Is it actually that hard to make good models or is it just about the amount of resources you have to do training? (This is an actual question, I really don't know.) I'm sure it's not trivial but does it really take world class secret knowledge to build off of the known existing techniques? I feel like there's tons of low hanging fruit still to explore, and time and resources are the limiting factor.

▲

MostlyStable 9 hours ago | parent | next [-]

The gap between grok and Gemini to Claude and chatgpt suggests that yes it is that hard.

▲

arw0n 4 hours ago | parent [-]

I suspect that Grok has been ironically lobotomized by pressures to correct its political views.

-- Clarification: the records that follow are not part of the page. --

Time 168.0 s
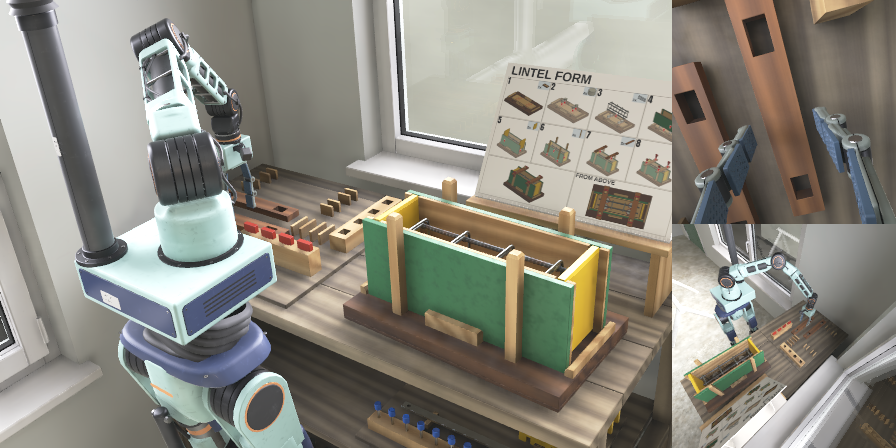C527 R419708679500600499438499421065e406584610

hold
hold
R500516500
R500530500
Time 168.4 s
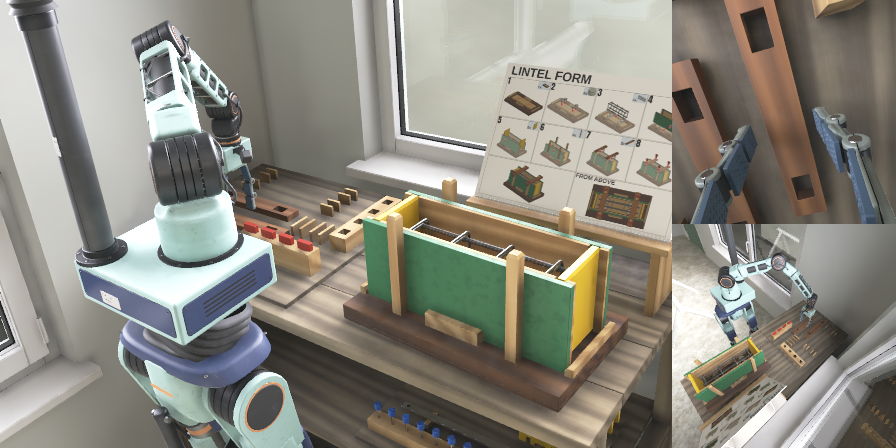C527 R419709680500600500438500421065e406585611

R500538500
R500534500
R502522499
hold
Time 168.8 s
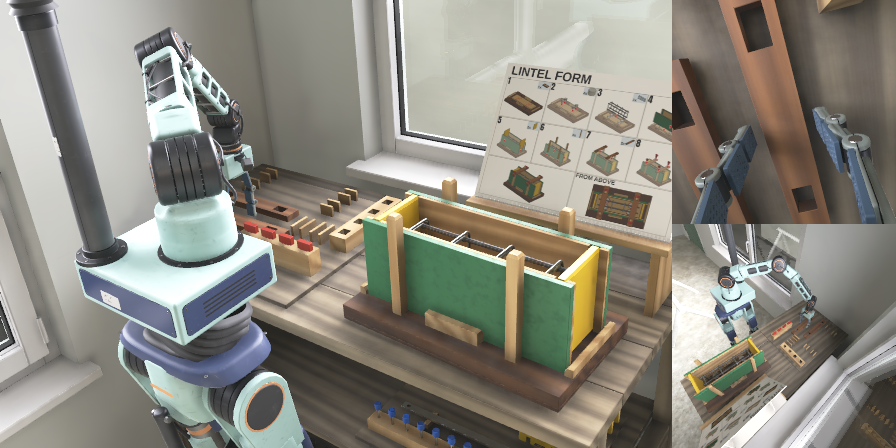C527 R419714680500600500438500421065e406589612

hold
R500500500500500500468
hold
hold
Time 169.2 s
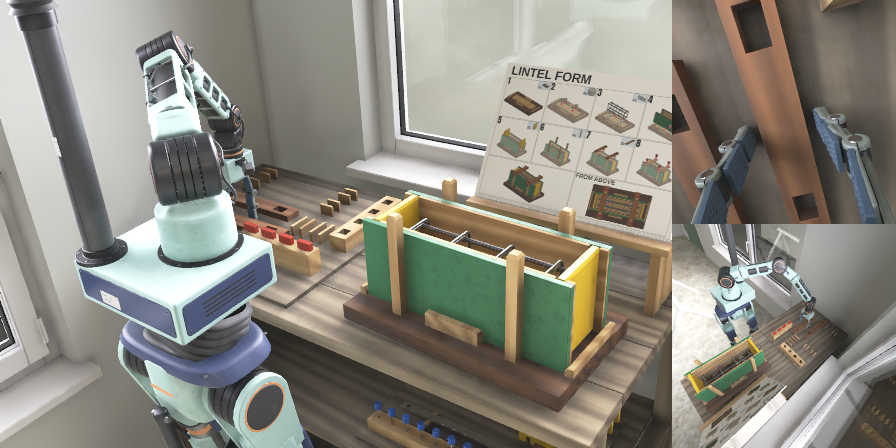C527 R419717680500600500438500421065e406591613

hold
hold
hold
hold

Similarly, I could imagine the Gemini folks working in a significantly more complex corporate climate, with different parts of Google pushing for different capability focuses. They are only lagging behind less than a year, so it isn't too large of a gap yet.

That said, the fact that Anthropic is currently the top dog suggests that talent and execution is incredibly important. A year ago none of my normie friends new them, and when i suggested using Claude looked at me like when I recommend Linux.

▲

janalsncm 2 hours ago | parent [-]

That shouldn’t affect Grok’ coding ability. How often are people discussing politics with Claude code? Writing decent code is just hard and it’s not just Grok.

▲

thot_experiment 35 minutes ago | parent | next [-]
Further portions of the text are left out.